Rewards the achievement
of annual financial and
operational goals.
Compulsory deferral
provides alignment
with shareholders.
Maximum opportunity of 200% of salary for
Chief Executive and 175% of salary for other
Executive Directors.
One-third of the bonus earned is subject to
compulsory deferral into shares (or equivalent)
in a Deferred Annual Bonus Plan (DABP),
typically for a period of three years, and is
normally subject to continued employment.
The remainder of the bonus is paid in cash.
Dividend equivalent payments may be made
(in cash or shares) under the DABP, at the time
of vesting and may assume the reinvestment
of dividends.
All bonus payments are at the discretion of
the Committee, as shown following this table.
Bonuses are based on stretching financial,
operational and, in some cases, personal/
departmental performance measures, as set and
assessed by the Committee in its discretion. Financial
measures (e.g. profit before tax) will represent the
majority of bonus, with other measures representing
the balance. A graduated scale of targets is set for
each measure, with 10% of each element being
payable for achieving the relevant threshold hurdle.
Safety underpins all of the operational activities
of the Group and the bonus plan includes provision
that enables the Remuneration Committee to scale
back the bonus earned in the event that there is a
safety event which it considers warrants the use
of such discretion.
The cash and deferred elements of bonuses are
subject to provisions which enable the Committee
to recover the cash paid (clawback) or to lapse the
associated deferred shares (malus) in the event of
a misstatement of results for the financial year to
which the bonus relates, or an error in determining
the cash bonus or the number of shares comprising
a deferred share award, within three years of the
payment of the cash bonus.
LTIP Performance Share
Award
To incentivise and
recognise execution of
the business strategy
over the longer term.
Rewards strong financial
performance and
sustained increase in
shareholder value.
Each year LTIP awards may be granted subject
to the achievement of performance targets.

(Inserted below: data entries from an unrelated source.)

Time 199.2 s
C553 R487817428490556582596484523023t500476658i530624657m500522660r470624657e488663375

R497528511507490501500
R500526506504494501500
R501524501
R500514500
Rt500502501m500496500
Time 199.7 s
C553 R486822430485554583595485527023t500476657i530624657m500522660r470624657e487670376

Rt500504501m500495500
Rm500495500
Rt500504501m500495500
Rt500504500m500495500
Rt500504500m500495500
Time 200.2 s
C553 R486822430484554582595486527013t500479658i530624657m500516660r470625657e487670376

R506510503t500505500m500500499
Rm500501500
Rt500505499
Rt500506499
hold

Awards normally vest over a three-year period.
The maximum opportunity contained within
the plan rules for Performance Share Awards
is 250% of salary (with awards up to 300%
of salary eligible to be made in exceptional
circumstances, such as recruitment).
The normal maximum face value of annual
awards will be 250% of salary for the Chief
Executive and 200% of salary for other
Executive Directors.
A dividend equivalent provision exists which
allows the Committee to pay dividends on
vested shares (in cash or shares) at the time of
vesting and may assume the reinvestment of
dividends. A holding period applies to share
awards granted in the financial year ended
30 September 2015 and beyond. The holding
period will require the Executive Directors
to retain the after-tax value of shares for
24 months from the vesting date.
LTIP awards vest based on three-year performance
against a stretching range of financial targets and
relative TSR performance set and assessed by the
Committee in its discretion. Financial targets will
determine vesting in relation to at least 50%
of awards.
In order for the TSR portion of the award to be
earned, the Company’s absolute TSR performance
must also be positive over the performance period.

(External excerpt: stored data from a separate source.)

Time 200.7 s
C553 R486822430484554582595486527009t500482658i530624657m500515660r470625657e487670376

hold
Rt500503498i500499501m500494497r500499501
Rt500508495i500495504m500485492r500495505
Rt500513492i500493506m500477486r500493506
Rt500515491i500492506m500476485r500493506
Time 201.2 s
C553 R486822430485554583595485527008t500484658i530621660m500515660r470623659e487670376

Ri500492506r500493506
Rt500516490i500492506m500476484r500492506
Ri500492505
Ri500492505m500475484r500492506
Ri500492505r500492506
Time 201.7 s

25% of each element vests for achieving the
threshold performance target with 100% of the
awards being earned for maximum performance.
(There is straight-line vesting between these points).
The LTIP includes provisions which enable the
Committee to recover value in the event of a
misstatement of results for the financial year to
which the vesting of awards related, or an error in
calculation when determining the vesting result
within three years of the vesting (i.e. clawback
provisions apply). The mechanism through which
the clawback can be implemented enables the
Committee to: (i) reduce the outstanding LTIP share
awards (i.e. malus provisions may be used to effect
a clawback), or (ii) for the Committee to require that
a net of tax balancing cash payment be made.
Share ownership
To ensure alignment
between the interests of
Executive Directors and
shareholders.
200% of salary holding required for the Chief
Executive and 175% of salary for the Chief
Financial Officer which is expected to be
reached within five years of appointment.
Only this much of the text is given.